Plastiklerin insan vücuduna etkisine dair yapılan araştırmalar, endişe verici durumları da gözler önüne seriyor. Son araştırmalara göre insan kanında, ilk kez mikroplastik tespit edildi. Mikroplastiklerin dışkıda ve plasentada bulunabildiği uzun süredir biliniyordu.

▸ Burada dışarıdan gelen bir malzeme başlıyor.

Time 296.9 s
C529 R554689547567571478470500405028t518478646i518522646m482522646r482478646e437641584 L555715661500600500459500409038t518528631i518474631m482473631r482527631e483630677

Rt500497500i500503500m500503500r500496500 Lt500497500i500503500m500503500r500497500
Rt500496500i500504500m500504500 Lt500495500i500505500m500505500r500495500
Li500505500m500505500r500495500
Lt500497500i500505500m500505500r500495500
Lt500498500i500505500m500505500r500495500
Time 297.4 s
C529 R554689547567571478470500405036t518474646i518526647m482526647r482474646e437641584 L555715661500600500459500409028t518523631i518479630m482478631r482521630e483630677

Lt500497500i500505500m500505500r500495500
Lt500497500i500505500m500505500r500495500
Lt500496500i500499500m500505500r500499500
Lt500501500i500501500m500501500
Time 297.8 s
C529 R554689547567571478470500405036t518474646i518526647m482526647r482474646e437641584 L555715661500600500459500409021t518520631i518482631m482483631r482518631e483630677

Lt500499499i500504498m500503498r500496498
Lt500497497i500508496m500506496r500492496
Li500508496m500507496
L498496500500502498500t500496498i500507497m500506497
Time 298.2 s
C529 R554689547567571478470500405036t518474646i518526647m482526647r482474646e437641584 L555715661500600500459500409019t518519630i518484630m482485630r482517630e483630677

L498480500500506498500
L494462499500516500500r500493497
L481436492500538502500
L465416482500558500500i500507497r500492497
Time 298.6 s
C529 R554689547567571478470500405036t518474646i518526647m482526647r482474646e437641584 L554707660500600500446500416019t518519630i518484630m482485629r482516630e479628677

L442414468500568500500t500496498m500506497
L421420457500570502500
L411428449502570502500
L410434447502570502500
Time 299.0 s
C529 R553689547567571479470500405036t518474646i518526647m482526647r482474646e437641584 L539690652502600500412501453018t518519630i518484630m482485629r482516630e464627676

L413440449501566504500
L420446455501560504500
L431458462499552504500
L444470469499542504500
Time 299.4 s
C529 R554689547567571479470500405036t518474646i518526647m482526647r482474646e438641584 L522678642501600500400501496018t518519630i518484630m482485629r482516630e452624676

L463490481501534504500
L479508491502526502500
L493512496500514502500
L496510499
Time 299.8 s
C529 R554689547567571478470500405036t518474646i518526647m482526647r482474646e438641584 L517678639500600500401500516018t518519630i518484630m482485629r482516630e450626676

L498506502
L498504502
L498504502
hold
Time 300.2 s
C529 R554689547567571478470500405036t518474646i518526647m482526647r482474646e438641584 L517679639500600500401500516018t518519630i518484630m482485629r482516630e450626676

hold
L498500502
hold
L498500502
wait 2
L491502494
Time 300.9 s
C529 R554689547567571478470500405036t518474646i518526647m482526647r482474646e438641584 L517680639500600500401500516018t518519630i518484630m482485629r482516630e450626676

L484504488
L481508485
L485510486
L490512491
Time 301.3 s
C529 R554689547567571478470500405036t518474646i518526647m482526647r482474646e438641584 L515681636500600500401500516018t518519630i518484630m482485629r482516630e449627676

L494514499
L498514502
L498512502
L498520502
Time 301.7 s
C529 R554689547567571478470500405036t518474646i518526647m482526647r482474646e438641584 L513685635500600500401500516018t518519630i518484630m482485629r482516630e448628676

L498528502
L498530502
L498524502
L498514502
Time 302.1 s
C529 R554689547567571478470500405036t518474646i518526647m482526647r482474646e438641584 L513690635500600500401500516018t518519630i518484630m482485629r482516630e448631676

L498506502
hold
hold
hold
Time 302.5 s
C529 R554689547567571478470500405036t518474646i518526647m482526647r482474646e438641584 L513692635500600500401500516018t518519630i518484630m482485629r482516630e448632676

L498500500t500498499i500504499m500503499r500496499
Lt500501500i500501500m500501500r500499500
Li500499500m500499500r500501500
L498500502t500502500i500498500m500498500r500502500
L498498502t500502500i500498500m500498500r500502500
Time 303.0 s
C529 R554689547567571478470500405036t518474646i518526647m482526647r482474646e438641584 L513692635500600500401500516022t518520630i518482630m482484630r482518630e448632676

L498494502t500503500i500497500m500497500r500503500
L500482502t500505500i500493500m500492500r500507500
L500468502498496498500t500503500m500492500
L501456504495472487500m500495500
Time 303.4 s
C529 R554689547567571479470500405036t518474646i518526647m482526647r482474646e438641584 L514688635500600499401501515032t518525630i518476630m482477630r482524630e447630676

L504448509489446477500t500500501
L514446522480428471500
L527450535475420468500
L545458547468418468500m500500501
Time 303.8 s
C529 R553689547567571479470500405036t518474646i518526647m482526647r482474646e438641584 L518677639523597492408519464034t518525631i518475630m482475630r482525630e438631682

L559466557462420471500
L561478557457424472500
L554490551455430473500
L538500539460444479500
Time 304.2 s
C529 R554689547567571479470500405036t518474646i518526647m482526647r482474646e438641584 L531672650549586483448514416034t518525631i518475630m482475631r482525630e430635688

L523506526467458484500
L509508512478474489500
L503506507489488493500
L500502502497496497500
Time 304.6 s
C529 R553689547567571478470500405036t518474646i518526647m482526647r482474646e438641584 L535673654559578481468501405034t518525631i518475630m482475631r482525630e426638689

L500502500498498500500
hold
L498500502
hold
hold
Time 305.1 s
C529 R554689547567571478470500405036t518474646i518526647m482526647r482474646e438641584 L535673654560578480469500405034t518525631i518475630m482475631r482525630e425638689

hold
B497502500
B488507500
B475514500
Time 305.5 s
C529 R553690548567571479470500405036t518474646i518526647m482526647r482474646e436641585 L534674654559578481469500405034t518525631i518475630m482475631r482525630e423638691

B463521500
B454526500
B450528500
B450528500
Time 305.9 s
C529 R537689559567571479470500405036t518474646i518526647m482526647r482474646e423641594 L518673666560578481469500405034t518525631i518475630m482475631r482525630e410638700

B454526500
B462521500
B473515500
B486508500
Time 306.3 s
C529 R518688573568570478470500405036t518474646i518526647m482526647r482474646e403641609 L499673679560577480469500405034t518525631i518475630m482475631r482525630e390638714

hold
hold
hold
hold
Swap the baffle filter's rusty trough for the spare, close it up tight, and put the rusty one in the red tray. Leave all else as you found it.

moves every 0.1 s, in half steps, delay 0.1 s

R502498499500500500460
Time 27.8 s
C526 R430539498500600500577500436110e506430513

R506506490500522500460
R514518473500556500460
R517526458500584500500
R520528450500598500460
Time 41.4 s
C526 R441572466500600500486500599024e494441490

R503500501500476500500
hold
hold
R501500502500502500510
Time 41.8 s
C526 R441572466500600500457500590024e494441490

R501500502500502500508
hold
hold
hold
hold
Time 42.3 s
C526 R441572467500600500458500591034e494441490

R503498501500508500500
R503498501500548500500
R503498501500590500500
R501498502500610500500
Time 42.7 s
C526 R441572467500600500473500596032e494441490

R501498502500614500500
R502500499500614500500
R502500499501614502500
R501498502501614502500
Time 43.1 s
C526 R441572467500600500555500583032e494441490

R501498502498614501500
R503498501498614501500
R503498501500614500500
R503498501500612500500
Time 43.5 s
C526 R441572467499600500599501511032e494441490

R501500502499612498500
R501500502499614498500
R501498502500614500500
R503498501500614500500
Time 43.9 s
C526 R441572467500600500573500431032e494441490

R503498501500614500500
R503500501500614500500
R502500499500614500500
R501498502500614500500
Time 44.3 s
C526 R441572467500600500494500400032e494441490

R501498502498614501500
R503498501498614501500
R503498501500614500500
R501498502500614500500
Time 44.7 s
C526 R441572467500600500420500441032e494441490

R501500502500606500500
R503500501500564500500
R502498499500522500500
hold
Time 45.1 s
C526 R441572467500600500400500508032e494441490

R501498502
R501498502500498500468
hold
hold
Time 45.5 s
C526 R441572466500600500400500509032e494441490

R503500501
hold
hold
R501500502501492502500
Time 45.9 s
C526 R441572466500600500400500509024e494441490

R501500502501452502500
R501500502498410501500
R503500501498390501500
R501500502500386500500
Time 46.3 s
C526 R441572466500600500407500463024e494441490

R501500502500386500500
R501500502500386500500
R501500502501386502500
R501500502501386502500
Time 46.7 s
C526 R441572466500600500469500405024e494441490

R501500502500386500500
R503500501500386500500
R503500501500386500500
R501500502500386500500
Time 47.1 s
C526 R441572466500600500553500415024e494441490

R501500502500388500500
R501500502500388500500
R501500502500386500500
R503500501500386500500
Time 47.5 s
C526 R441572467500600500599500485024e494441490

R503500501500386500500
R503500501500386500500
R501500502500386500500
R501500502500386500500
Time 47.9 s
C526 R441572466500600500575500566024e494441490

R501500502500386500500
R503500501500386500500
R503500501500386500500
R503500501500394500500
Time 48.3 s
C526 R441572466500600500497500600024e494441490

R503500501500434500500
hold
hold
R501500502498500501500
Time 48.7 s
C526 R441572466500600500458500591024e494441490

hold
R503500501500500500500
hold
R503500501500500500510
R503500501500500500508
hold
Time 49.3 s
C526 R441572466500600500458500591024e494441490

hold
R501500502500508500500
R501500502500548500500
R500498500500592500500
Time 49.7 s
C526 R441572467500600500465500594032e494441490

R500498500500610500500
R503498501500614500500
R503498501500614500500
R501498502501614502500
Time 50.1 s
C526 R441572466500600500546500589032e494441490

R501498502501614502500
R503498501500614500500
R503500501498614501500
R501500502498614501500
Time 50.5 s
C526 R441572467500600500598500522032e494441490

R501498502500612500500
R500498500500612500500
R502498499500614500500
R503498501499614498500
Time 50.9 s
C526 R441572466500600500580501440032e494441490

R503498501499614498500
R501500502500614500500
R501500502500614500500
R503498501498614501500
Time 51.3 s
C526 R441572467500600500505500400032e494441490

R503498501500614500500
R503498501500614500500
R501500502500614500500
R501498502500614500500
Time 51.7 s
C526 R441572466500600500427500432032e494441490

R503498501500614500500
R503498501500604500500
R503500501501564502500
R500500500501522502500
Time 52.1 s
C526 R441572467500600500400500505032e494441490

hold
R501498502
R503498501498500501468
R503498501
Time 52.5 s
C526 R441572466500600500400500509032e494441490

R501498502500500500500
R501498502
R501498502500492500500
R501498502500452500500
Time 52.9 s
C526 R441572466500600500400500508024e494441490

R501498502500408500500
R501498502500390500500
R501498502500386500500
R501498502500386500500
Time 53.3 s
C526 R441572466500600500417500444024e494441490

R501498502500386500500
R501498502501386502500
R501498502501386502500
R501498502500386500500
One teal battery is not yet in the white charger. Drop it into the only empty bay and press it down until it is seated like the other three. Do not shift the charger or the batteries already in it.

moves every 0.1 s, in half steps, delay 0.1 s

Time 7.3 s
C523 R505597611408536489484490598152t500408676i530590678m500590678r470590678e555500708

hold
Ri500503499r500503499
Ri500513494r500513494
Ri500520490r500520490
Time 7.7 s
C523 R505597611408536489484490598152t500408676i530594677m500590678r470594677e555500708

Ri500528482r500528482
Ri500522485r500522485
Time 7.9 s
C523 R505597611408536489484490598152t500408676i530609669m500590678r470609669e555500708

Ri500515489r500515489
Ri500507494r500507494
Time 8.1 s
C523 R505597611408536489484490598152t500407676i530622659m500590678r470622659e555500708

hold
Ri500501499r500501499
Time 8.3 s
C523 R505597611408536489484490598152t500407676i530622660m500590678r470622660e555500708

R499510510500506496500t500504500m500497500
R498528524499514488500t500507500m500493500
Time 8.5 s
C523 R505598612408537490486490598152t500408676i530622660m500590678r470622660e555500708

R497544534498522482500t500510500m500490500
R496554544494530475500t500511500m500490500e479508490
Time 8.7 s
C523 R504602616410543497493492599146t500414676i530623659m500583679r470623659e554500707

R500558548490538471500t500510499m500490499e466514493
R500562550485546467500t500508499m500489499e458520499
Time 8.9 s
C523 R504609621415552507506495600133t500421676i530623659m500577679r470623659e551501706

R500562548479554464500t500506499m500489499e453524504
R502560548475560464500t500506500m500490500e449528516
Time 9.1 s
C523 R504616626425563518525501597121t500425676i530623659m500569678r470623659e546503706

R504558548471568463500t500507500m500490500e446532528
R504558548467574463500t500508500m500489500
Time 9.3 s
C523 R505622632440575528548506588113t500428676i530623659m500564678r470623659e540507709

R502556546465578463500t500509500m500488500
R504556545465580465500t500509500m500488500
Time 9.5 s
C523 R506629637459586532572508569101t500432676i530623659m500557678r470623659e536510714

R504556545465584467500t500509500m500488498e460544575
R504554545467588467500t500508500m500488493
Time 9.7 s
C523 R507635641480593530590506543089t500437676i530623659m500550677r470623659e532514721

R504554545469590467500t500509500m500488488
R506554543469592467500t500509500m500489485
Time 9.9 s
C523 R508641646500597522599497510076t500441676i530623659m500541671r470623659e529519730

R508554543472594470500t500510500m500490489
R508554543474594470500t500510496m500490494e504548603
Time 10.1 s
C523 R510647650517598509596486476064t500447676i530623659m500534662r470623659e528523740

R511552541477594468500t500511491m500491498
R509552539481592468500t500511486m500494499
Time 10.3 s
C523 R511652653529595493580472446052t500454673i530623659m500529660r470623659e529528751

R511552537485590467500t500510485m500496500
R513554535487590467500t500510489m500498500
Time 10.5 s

MedUni Vienna'dan bir ekibin yaptığı ve Exposure & Health dergisinde yayımlanan yeni bir araştırma, vücudumuzdaki mikroplastik miktarını gösteriyor. Araştırmaya göre, haftada kişi başına ortalama beş gram plastik parçacık mide-bağırsak sistemine giriyor; yani neredeyse bir kredi kartı ağırlığında...
Nanoplastikler 0,001 milimetreden daha küçük boyutta tanımlanırken, 0,001 ila 5 milimetre arasındaki mikroplastikler bir dereceye kadar çıplak gözle görülebilir. Plastik parçacıklar; ambalaj atıkları, deniz ürünleri veya deniz tuzu gibi yiyecekler yoluyla da vücuda alınabiliyor. Ne var ki en önemli etkenlerden biri plastik şişeler.

Bir araştırmaya göre, günde önerilen 1,5-2 litre suyu plastik şişelerden içen biri, yalnızca bu şekilde yılda yaklaşık 90.000 plastik parçacık yutuyor. Ancak musluk suyunu tercih edenler, coğrafi konumlarına bağlı olarak, yutulan miktarı 40.000 plastik parçacığına kadar azaltabilirler. Araştırmacılar maden suyunun PET (polietilen tereftalat) şişelerinden sızan ksenohormonlarla (çevresel hormonlar) yaygın şekilde kontamine olduğunu da gösterdi. Ksenohormonların vücutta kanserojen etki gösterebilen östrojenik aktivite sergilediği de biliniyor.
Tıbbi araştırmalar, dokuda mikro ve nanoplastik parçacıkların (MNP'ler) bulunabileceği sindirim sistemi üzerinde yoğunlaşıyor. Deneysel çalışmalar, mide-bağırsak yolundan geçen sindirilmiş MNP'lerin bağırsak mikrobiyomunun bileşiminde değişikliklere yol açtığını gösteriyor. Araştırma ekibi, bu tür değişimlerin diyabet, obezite veya kronik karaciğer hastalığı gibi metabolik hastalıkların ortaya çıkmasıyla ilişkili olduğunu bildiriyor.